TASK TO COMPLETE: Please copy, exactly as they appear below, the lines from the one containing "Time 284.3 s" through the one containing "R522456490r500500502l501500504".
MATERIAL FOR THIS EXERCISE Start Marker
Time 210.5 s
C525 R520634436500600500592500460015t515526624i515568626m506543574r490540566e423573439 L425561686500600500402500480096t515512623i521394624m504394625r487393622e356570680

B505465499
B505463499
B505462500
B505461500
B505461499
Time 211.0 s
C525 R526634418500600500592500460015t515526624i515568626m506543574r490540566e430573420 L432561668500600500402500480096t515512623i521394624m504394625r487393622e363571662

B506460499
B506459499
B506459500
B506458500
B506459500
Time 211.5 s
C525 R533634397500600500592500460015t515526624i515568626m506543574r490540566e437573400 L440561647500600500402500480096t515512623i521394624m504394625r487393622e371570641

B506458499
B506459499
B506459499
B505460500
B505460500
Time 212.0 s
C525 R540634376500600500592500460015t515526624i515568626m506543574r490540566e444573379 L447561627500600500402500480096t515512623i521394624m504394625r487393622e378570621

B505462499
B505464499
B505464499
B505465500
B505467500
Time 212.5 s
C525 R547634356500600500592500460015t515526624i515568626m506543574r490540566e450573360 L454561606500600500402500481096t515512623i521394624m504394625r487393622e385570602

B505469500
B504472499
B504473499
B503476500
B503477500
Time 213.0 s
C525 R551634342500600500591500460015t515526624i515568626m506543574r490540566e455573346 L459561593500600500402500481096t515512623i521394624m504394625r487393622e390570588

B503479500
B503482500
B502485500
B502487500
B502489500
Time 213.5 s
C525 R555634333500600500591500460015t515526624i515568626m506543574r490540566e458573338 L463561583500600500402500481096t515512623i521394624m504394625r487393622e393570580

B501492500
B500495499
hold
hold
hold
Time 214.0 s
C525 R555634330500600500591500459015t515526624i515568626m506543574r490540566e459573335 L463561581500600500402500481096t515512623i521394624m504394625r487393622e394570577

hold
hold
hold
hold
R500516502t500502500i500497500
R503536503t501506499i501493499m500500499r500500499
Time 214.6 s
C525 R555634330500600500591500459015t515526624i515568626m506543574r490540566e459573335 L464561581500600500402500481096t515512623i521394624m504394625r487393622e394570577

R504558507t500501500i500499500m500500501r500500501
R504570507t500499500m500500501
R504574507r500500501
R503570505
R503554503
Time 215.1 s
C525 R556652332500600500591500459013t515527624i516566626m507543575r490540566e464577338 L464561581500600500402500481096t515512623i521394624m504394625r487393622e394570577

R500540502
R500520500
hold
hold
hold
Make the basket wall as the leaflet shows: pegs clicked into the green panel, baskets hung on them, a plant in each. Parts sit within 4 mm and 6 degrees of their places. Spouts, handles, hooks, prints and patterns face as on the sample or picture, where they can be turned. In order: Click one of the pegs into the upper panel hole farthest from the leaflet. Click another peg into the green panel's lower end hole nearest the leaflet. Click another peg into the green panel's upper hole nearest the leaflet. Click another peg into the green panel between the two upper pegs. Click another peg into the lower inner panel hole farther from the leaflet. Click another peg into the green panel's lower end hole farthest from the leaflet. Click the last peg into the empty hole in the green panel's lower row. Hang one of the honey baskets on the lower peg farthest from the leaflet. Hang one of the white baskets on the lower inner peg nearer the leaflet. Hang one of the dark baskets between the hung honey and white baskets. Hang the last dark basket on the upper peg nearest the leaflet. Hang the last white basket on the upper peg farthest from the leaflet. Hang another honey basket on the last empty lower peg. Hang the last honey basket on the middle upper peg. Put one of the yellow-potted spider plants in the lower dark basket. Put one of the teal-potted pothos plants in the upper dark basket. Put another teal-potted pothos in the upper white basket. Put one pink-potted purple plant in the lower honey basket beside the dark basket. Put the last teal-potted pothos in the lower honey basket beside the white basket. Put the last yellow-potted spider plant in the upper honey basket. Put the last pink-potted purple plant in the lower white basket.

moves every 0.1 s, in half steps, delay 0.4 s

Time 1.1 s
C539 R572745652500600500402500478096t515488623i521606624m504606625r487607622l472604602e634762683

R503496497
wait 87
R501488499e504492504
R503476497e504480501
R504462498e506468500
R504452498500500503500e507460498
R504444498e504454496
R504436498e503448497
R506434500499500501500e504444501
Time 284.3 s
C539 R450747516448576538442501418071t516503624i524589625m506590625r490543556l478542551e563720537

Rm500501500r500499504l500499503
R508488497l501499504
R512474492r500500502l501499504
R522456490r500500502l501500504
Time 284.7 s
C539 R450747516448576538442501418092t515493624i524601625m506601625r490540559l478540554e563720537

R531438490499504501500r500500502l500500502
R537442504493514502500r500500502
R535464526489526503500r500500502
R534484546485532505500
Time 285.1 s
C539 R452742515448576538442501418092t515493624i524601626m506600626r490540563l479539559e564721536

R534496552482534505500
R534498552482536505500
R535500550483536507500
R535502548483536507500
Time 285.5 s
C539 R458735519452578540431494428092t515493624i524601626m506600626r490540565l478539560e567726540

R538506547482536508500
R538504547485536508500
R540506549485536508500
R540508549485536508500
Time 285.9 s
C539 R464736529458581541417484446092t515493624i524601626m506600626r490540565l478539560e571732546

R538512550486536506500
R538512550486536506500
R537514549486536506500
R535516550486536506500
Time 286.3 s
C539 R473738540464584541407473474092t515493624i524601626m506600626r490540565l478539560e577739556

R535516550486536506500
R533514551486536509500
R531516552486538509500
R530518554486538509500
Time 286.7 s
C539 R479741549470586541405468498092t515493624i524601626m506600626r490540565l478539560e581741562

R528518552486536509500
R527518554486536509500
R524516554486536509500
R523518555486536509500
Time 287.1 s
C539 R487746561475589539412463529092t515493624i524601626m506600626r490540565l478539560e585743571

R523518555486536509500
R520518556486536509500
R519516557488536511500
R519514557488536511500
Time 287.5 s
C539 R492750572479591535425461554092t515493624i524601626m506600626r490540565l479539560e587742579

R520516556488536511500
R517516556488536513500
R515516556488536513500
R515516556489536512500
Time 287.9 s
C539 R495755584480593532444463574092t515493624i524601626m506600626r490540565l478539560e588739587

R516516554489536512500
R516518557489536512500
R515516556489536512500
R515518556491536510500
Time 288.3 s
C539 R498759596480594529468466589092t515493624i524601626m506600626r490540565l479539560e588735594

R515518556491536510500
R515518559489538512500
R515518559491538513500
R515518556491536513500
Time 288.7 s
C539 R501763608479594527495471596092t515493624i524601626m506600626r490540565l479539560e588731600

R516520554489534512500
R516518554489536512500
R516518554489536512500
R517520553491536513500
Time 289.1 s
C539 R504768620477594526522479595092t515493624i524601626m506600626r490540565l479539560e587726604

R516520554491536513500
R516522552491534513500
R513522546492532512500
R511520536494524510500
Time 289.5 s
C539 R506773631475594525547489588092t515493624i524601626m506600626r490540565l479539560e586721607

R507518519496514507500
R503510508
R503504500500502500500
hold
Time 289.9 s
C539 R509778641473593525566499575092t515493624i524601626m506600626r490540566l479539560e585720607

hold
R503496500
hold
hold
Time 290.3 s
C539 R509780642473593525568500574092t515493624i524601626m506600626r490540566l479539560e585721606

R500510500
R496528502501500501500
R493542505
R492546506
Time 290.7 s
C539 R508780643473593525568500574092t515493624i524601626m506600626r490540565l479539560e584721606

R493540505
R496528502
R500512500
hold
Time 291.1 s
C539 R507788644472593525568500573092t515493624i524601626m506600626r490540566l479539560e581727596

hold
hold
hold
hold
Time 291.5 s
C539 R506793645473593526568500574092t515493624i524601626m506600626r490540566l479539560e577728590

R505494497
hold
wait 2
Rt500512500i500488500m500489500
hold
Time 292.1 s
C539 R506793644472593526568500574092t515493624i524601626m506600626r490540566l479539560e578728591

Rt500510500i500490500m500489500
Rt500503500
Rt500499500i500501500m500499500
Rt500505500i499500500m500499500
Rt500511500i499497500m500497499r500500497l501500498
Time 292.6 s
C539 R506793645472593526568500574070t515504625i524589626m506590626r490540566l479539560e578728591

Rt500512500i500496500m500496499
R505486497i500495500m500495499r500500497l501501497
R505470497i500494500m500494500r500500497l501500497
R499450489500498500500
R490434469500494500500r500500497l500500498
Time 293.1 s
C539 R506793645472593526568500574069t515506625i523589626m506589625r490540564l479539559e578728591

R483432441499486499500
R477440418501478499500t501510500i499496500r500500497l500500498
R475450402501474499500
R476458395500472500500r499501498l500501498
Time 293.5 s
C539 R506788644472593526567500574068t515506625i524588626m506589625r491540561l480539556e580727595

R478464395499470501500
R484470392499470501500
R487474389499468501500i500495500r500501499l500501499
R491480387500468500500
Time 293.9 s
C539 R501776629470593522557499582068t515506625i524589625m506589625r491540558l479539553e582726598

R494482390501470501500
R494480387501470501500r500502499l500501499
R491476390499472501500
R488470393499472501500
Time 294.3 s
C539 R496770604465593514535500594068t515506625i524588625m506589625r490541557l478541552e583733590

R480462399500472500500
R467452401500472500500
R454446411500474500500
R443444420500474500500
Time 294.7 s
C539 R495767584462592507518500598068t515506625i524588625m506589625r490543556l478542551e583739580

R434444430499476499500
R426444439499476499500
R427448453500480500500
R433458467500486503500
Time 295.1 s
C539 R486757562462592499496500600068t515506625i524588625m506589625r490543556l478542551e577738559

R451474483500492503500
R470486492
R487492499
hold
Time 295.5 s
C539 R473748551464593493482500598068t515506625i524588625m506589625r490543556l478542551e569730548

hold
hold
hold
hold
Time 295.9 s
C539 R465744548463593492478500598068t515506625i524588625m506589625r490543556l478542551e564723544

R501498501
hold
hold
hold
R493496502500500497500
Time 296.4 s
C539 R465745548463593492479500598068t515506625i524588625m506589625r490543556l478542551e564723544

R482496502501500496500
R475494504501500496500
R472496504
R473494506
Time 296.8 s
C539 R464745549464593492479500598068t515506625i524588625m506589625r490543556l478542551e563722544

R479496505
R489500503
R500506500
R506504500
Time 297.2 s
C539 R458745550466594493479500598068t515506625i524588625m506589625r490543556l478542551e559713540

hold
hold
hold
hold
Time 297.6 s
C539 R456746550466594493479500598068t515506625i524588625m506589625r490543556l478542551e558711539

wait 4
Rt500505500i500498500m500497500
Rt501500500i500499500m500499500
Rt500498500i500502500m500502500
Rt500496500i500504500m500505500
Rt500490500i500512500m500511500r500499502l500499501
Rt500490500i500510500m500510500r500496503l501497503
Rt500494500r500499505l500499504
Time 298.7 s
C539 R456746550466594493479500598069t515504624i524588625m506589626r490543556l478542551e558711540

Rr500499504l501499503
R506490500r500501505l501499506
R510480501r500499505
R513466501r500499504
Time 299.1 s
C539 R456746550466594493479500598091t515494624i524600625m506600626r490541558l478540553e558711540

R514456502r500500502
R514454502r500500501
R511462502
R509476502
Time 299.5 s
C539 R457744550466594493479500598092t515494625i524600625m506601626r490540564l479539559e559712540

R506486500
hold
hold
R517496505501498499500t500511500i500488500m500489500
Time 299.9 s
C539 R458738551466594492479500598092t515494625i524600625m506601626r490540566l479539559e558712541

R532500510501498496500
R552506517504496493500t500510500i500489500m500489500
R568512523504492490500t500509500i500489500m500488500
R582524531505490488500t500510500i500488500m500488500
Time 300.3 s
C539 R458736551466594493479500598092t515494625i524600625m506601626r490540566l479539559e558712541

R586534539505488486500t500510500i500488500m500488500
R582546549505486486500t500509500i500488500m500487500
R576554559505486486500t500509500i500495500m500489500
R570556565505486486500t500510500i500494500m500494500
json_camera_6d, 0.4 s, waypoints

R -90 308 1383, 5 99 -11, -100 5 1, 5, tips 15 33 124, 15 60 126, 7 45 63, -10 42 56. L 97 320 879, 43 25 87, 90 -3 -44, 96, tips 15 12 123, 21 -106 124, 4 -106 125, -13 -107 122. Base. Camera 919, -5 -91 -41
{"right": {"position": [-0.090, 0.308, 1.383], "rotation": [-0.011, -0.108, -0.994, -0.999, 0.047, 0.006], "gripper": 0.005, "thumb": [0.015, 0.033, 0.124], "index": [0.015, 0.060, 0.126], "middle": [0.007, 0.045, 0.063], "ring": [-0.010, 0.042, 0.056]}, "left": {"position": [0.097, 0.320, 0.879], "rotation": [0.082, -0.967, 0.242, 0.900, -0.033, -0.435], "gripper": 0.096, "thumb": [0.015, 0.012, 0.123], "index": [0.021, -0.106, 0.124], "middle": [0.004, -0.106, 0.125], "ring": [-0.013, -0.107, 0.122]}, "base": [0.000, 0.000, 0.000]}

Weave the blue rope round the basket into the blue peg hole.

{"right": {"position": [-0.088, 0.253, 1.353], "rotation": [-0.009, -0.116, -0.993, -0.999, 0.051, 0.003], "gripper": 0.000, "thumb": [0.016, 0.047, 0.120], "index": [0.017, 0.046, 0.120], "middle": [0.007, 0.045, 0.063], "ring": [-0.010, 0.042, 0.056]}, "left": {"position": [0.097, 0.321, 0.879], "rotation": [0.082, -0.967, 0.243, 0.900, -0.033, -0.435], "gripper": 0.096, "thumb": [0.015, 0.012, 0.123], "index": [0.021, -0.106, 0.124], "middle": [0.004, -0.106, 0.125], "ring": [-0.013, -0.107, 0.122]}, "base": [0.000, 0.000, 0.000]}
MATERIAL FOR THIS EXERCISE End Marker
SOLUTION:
Time 284.3 s
C539 R450747516448576538442501418071t516503624i524589625m506590625r490543556l478542551e563720537

Rm500501500r500499504l500499503
R508488497l501499504
R512474492r500500502l501499504
R522456490r500500502l501500504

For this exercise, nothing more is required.